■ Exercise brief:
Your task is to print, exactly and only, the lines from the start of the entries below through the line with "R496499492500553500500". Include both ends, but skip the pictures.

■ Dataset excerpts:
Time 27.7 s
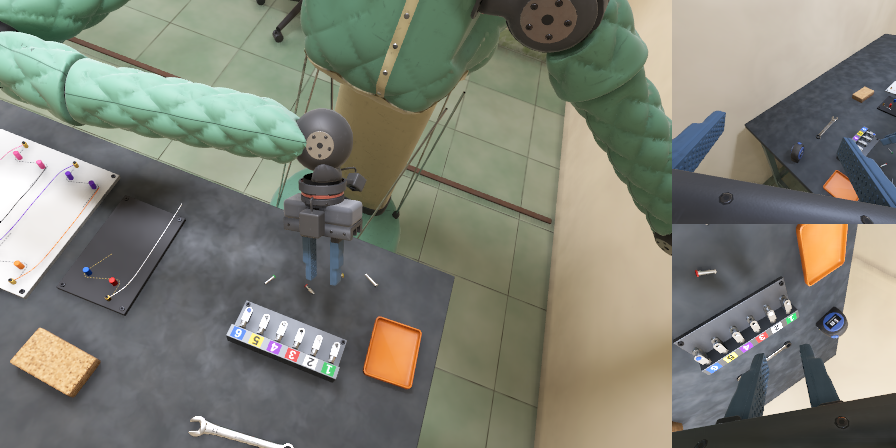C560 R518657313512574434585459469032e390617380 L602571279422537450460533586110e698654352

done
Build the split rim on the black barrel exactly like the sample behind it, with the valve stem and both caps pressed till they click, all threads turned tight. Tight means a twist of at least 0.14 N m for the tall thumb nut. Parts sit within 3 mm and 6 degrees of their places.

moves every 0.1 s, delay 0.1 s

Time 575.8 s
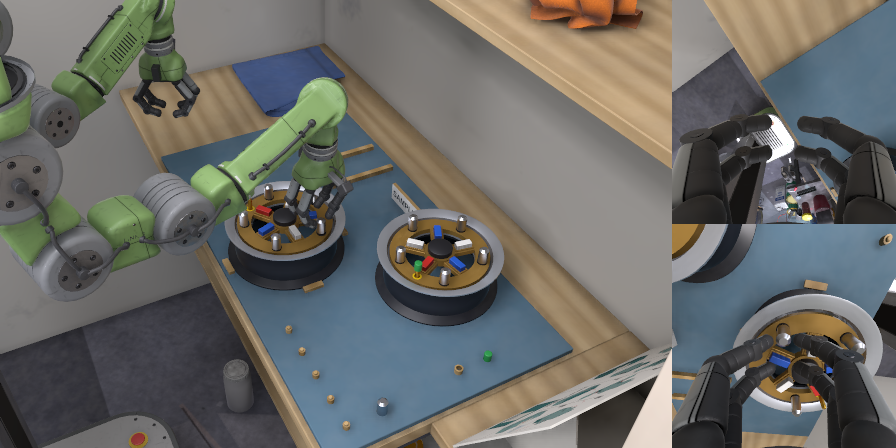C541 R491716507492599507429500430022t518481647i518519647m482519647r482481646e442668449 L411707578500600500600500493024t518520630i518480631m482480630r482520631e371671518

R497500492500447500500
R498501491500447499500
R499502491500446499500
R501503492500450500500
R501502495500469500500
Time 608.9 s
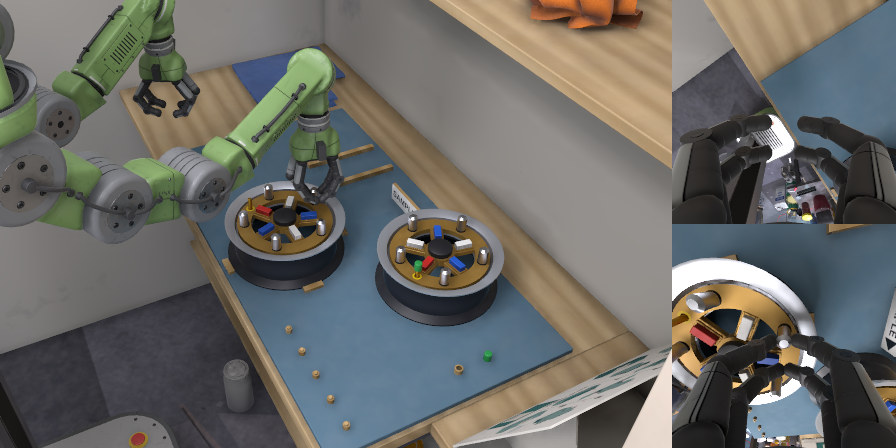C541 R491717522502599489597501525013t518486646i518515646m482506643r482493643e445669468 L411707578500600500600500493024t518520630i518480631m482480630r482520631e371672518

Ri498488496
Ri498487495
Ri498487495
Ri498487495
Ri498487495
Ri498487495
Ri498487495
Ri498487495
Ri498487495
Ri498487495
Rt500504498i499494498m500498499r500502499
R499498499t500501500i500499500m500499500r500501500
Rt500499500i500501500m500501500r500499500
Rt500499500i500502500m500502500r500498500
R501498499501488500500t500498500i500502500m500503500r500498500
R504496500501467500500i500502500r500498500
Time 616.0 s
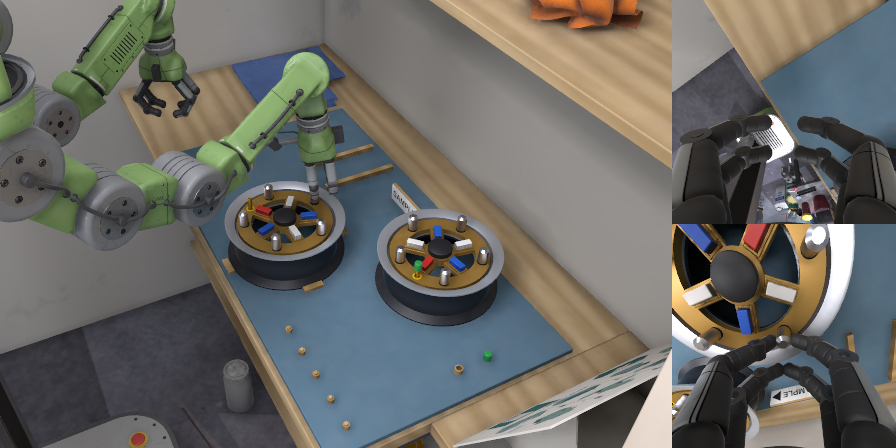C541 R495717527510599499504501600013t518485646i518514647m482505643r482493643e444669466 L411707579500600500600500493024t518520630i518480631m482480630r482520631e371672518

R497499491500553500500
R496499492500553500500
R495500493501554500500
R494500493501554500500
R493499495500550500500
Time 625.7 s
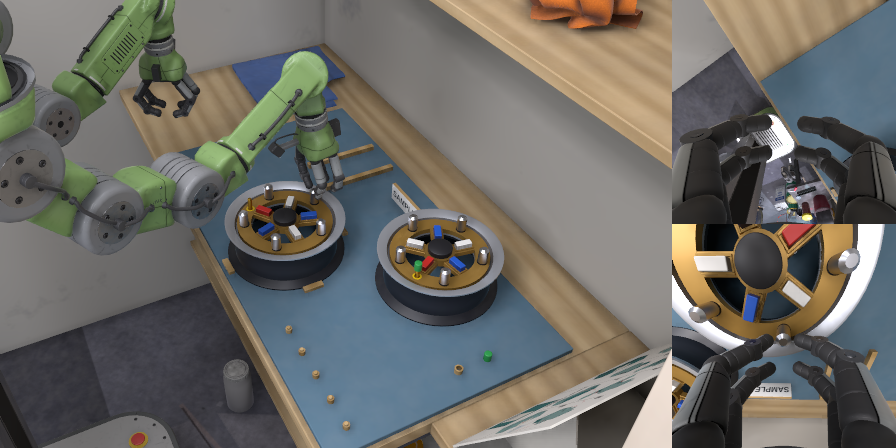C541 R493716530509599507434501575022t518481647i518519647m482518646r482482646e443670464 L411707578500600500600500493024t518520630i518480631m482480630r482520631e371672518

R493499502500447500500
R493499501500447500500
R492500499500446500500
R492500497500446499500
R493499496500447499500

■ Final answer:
Time 27.7 s
C560 R518657313512574434585459469032e390617380 L602571279422537450460533586110e698654352

done
Build the split rim on the black barrel exactly like the sample behind it, with the valve stem and both caps pressed till they click, all threads turned tight. Tight means a twist of at least 0.14 N m for the tall thumb nut. Parts sit within 3 mm and 6 degrees of their places.

moves every 0.1 s, delay 0.1 s

Time 575.8 s
C541 R491716507492599507429500430022t518481647i518519647m482519647r482481646e442668449 L411707578500600500600500493024t518520630i518480631m482480630r482520631e371671518

R497500492500447500500
R498501491500447499500
R499502491500446499500
R501503492500450500500
R501502495500469500500
Time 608.9 s
C541 R491717522502599489597501525013t518486646i518515646m482506643r482493643e445669468 L411707578500600500600500493024t518520630i518480631m482480630r482520631e371672518

Ri498488496
Ri498487495
Ri498487495
Ri498487495
Ri498487495
Ri498487495
Ri498487495
Ri498487495
Ri498487495
Ri498487495
Rt500504498i499494498m500498499r500502499
R499498499t500501500i500499500m500499500r500501500
Rt500499500i500501500m500501500r500499500
Rt500499500i500502500m500502500r500498500
R501498499501488500500t500498500i500502500m500503500r500498500
R504496500501467500500i500502500r500498500
Time 616.0 s
C541 R495717527510599499504501600013t518485646i518514647m482505643r482493643e444669466 L411707579500600500600500493024t518520630i518480631m482480630r482520631e371672518

R497499491500553500500
R496499492500553500500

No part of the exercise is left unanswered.